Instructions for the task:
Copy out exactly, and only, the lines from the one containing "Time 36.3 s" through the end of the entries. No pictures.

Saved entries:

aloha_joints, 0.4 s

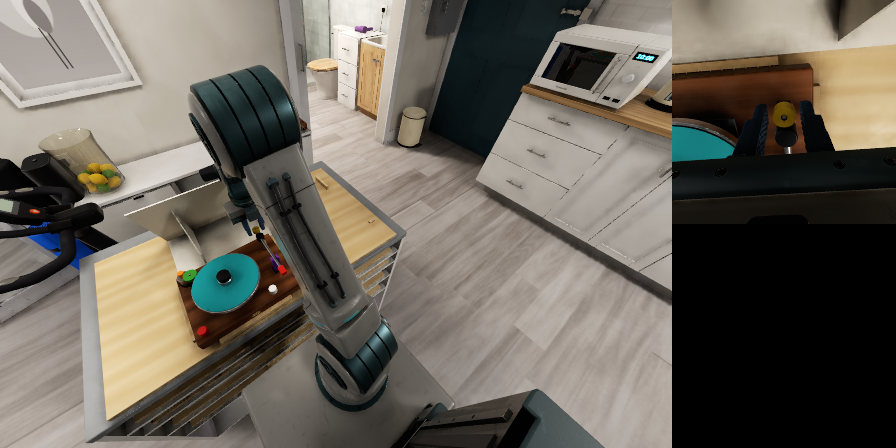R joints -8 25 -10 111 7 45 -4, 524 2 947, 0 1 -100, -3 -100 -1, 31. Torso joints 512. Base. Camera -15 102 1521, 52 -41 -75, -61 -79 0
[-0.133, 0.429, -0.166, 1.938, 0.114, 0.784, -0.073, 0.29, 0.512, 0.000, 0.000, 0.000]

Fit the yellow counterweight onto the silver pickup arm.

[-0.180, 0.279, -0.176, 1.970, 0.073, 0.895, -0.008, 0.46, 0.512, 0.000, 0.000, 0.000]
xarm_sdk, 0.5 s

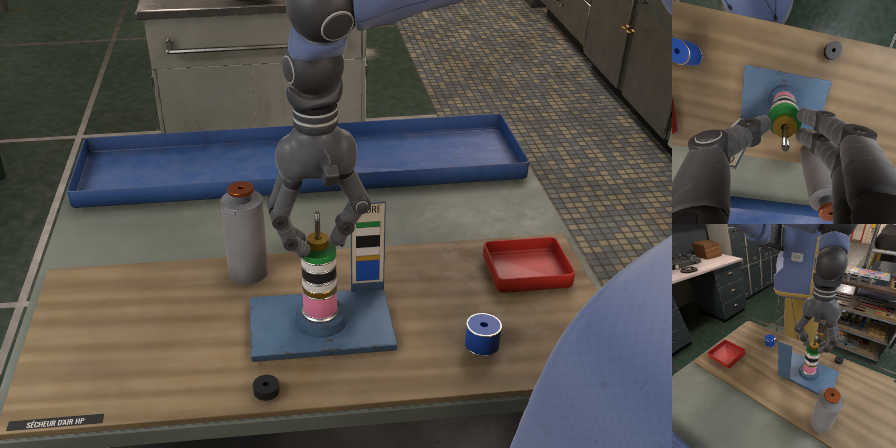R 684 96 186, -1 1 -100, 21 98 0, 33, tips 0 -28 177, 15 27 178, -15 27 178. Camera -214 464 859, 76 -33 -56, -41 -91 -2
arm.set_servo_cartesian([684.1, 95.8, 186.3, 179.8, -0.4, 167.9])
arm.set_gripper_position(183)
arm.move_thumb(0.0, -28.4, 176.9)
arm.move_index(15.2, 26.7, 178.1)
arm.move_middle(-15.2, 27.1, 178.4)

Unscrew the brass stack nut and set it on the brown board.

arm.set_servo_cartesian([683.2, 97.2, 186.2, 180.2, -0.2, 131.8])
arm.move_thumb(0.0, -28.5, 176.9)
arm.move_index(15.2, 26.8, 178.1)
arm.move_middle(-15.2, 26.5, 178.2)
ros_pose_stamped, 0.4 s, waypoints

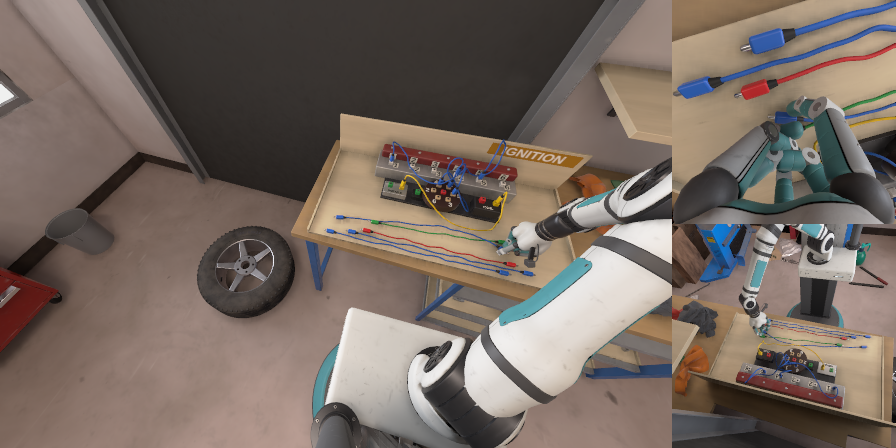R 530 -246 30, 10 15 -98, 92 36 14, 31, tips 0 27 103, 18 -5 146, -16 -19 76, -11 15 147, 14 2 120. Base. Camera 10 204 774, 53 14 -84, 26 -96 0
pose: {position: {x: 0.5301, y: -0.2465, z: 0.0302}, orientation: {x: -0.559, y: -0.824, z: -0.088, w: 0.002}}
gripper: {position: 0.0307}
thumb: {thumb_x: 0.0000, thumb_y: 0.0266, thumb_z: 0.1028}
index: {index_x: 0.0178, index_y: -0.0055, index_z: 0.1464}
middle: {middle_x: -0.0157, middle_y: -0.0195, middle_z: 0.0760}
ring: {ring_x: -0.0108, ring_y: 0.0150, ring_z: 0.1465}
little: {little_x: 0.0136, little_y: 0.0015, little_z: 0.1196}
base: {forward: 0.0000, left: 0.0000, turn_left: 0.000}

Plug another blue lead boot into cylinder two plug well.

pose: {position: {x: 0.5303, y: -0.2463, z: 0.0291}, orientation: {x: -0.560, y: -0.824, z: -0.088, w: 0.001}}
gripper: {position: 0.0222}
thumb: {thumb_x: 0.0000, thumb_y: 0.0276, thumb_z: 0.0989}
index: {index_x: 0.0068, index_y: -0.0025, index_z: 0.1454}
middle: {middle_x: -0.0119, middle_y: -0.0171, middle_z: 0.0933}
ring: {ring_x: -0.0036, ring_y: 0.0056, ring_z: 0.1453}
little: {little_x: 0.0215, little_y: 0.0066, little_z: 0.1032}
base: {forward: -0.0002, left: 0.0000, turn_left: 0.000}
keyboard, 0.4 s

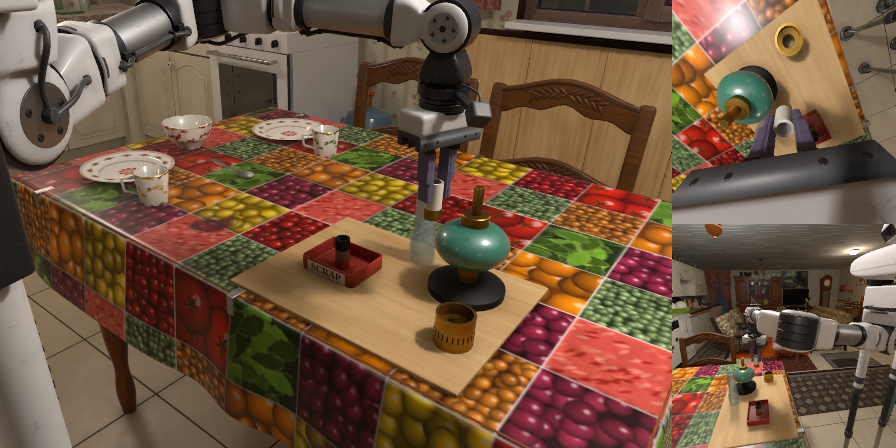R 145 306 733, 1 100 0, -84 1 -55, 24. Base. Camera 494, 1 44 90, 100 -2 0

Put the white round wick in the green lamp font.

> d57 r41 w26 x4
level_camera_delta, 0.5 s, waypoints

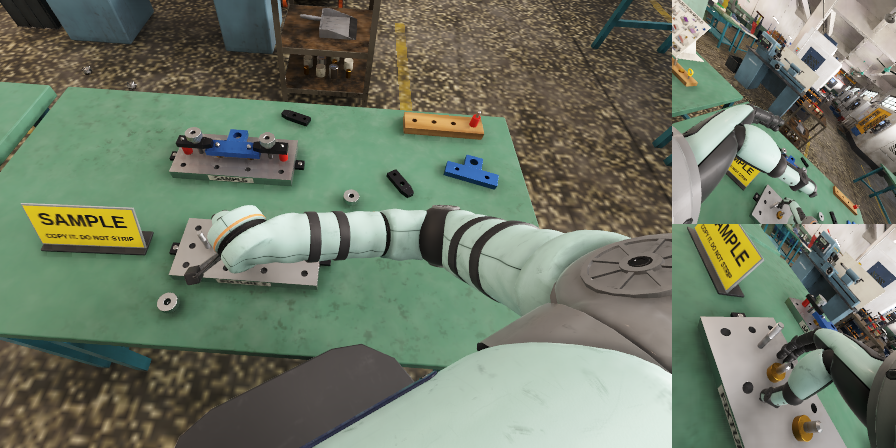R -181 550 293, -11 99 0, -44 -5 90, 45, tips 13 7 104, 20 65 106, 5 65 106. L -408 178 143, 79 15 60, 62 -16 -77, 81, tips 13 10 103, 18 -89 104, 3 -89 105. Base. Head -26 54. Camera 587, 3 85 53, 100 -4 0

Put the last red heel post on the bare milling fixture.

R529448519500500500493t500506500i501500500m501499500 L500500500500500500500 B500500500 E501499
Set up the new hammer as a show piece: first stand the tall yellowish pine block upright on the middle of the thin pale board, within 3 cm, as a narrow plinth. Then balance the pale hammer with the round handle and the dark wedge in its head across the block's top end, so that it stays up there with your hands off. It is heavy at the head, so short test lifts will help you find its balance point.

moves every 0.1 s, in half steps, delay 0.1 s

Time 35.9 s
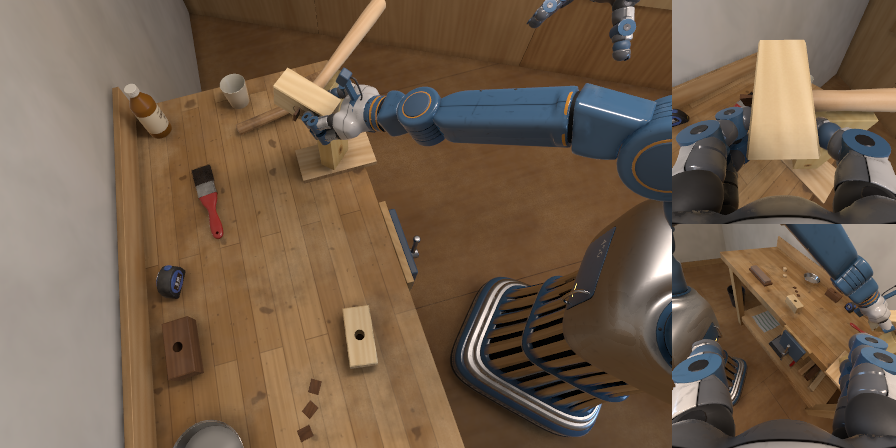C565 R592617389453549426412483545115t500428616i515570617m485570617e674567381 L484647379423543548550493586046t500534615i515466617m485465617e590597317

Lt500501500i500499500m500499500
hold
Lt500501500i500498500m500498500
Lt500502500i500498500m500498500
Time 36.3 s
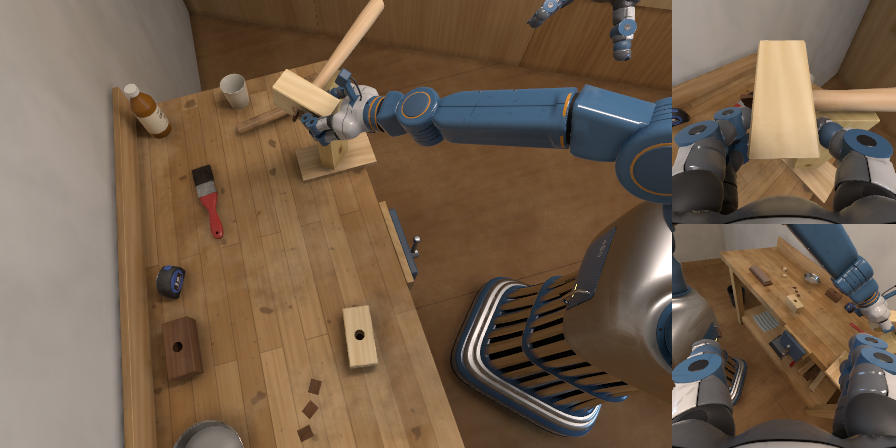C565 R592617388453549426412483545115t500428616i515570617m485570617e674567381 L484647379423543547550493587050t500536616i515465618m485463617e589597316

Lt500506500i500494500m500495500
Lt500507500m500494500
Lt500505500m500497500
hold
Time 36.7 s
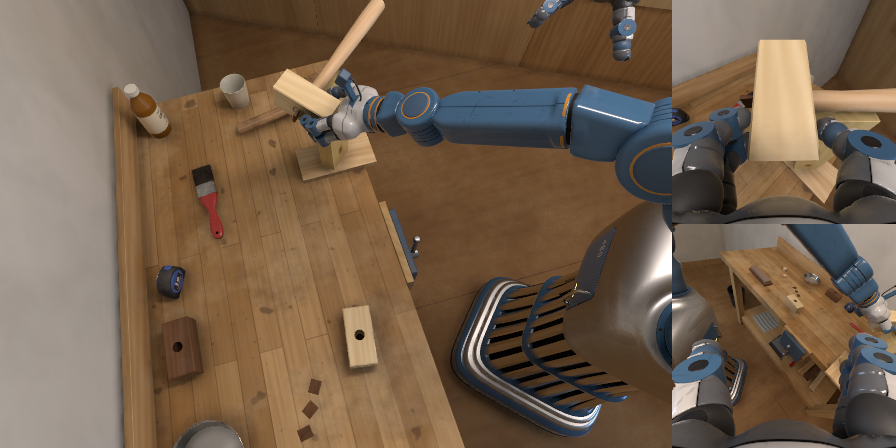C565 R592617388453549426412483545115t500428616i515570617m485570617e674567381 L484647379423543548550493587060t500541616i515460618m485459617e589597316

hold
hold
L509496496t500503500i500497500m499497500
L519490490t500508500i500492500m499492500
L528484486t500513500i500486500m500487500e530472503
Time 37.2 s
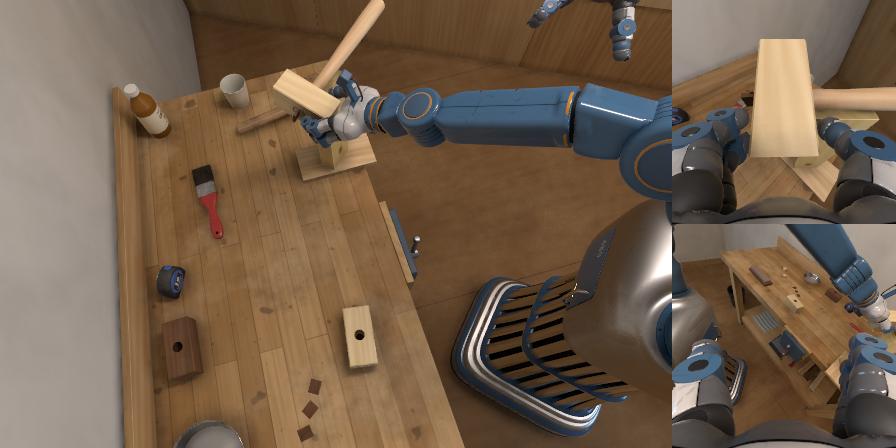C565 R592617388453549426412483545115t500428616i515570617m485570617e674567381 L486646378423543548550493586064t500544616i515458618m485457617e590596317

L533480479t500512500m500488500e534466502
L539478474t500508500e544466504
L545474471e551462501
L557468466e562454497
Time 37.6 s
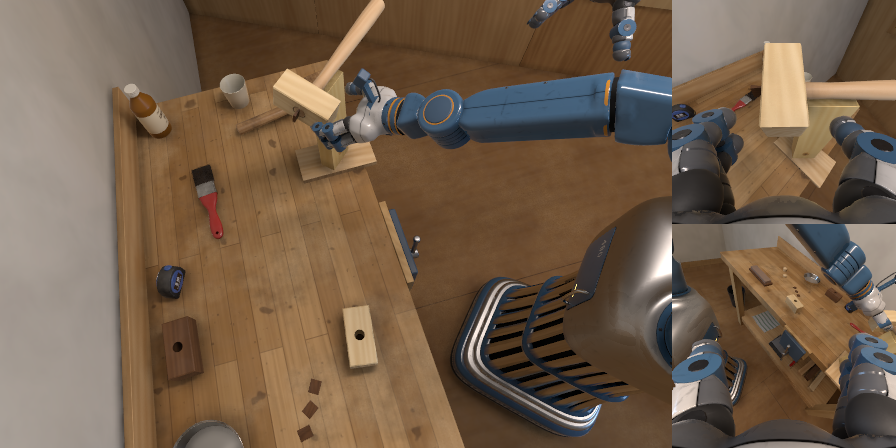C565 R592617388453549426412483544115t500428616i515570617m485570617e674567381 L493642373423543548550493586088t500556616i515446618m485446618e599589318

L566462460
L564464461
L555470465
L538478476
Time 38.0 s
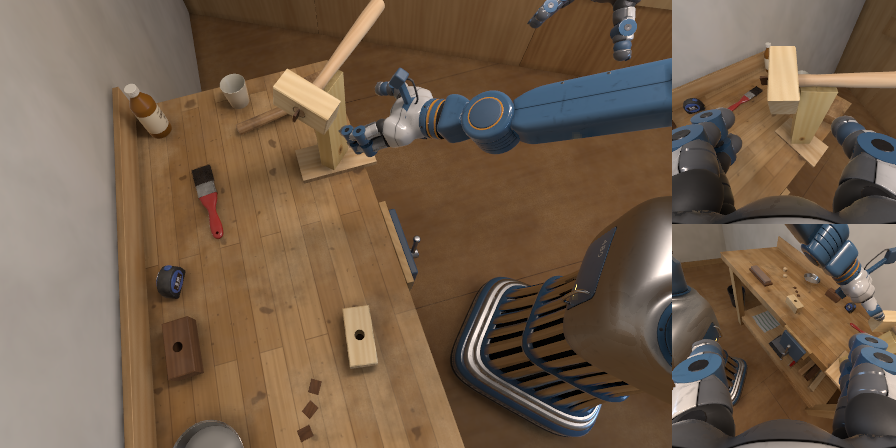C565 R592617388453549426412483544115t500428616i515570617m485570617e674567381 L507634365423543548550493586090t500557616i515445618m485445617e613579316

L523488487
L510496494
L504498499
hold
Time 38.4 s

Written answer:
Time 36.3 s
C565 R592617388453549426412483545115t500428616i515570617m485570617e674567381 L484647379423543547550493587050t500536616i515465618m485463617e589597316

Lt500506500i500494500m500495500
Lt500507500m500494500
Lt500505500m500497500
hold
Time 36.7 s
C565 R592617388453549426412483545115t500428616i515570617m485570617e674567381 L484647379423543548550493587060t500541616i515460618m485459617e589597316

hold
hold
L509496496t500503500i500497500m499497500
L519490490t500508500i500492500m499492500
L528484486t500513500i500486500m500487500e530472503
Time 37.2 s
C565 R592617388453549426412483545115t500428616i515570617m485570617e674567381 L486646378423543548550493586064t500544616i515458618m485457617e590596317

L533480479t500512500m500488500e534466502
L539478474t500508500e544466504
L545474471e551462501
L557468466e562454497
Time 37.6 s
C565 R592617388453549426412483544115t500428616i515570617m485570617e674567381 L493642373423543548550493586088t500556616i515446618m485446618e599589318

L566462460
L564464461
L555470465
L538478476
Time 38.0 s
C565 R592617388453549426412483544115t500428616i515570617m485570617e674567381 L507634365423543548550493586090t500557616i515445618m485445617e613579316

L523488487
L510496494
L504498499
hold
Time 38.4 s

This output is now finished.